INFORMATIONS GÉNÉRALES

Environ 250 personnes d'une trentaine de nationalités différentes sont toujours détenues à Guantánamo, la plupart sans avoir été jugées ni même inculpées. Le président élu des États-Unis, Barack Obama, a annoncé que la fermeture « de manière responsable » du centre de détention de Guantánamo serait un élément essentiel pour évaluer le succès de ses deux premières années au pouvoir.

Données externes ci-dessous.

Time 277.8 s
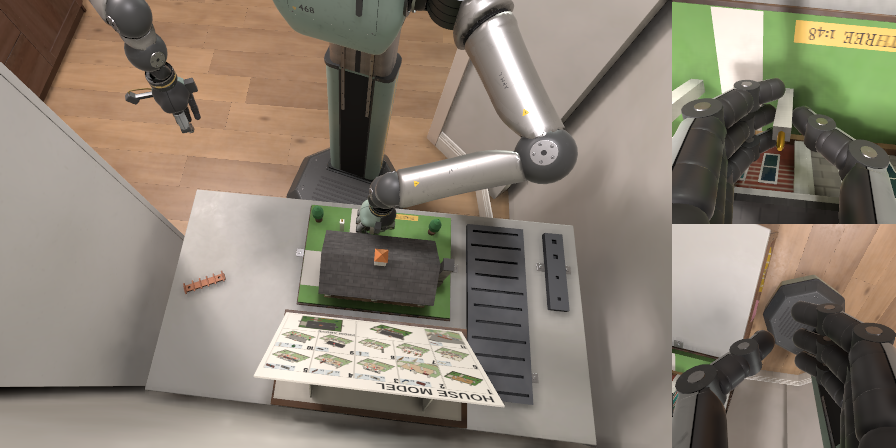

ACTION RECOMMANDÉE : dans les appels que vous ferez parvenir le plus vite possible aux destinataires mentionnés ci-après (en anglais ou dans votre propre langue) en utilisant vos propres mots et en vous inspirant des recommandations suivantes :

- dites-vous préoccupé par l'état de santé d'Ahmed Zuhair, détenu à Guantánamo ;

- saluez l'ordonnance émise par le juge Emmett Sullivan en faveur d'un examen médical indépendant d'Ahmed Zuhair et incitez les autorités à veiller à ce que cet examen ait lieu dans les plus brefs délais ;

- demandez instamment l'abandon immédiat du recours à la chaise d'immobilisation à l'encontre d'Ahmed Zuhair lorsqu'il est alimenté de force ;

- priez les autorités de faire le nécessaire pour qu'il bénéficie de tous les soins médicaux requis par son état de santé ;

- exhortez-les à libérer Ahmed Zuhair, ou à l'inculper immédiatement d'infractions dûment reconnues par la loi afin qu'il soit jugé par un tribunal fédéral américain de droit commun.


APPELS À :

Secrétaire américain à la Défense :
The Honorable Robert M. Gates

US Secretary of Defense, 1000 Defense Pentagon, Washington DC 20301, États-Unis

Fax : +1 703 571 8951

Formule d'appel : Dear Secretary of Defense, / Monsieur le Ministre,


(Uniquement jusqu'au 20 janvier)

Vice-ministre de la Justice :
The Honorable Gregory G. Katsas, Assistant Attorney General, US Department of Justice

950 Pennsylvania Avenue NW, Room 3141, Washington, DC 20530-0001, États-Unis

Fax : +1 202 307 6777 ou +1 202 616 8470

Courriers électroniques : Gregory.Katsas@usdoj.org

Formule d'appel : Dear Assistant Attorney General, / Monsieur le Vice-ministre,


Président des États-Unis :
President George W. Bush, The White House, 1600 Pennsylvania Avenue NW, Washington, DC 20500, États-Unis

Fax : +1 202 456 2461

Courriers électroniques : president@whitehouse.gov

Formule d'appel : Dear Mr President, / Monsieur le Président,


COPIES aux représentants diplomatiques des États-Unis dans votre pays.


PRIÈRE D'INTERVENIR IMMÉDIATEMENT. APRÈS LE 2 FÉVRIER 2009, VÉRIFIEZ AUPRÈS DE VOTRE SECTION S'IL FAUT ENCORE INTERVENIR. MERCI. (Après le 20 janvier, merci d'envoyer vos appels uniquement au secrétaire à la Défense, Robert Gates.)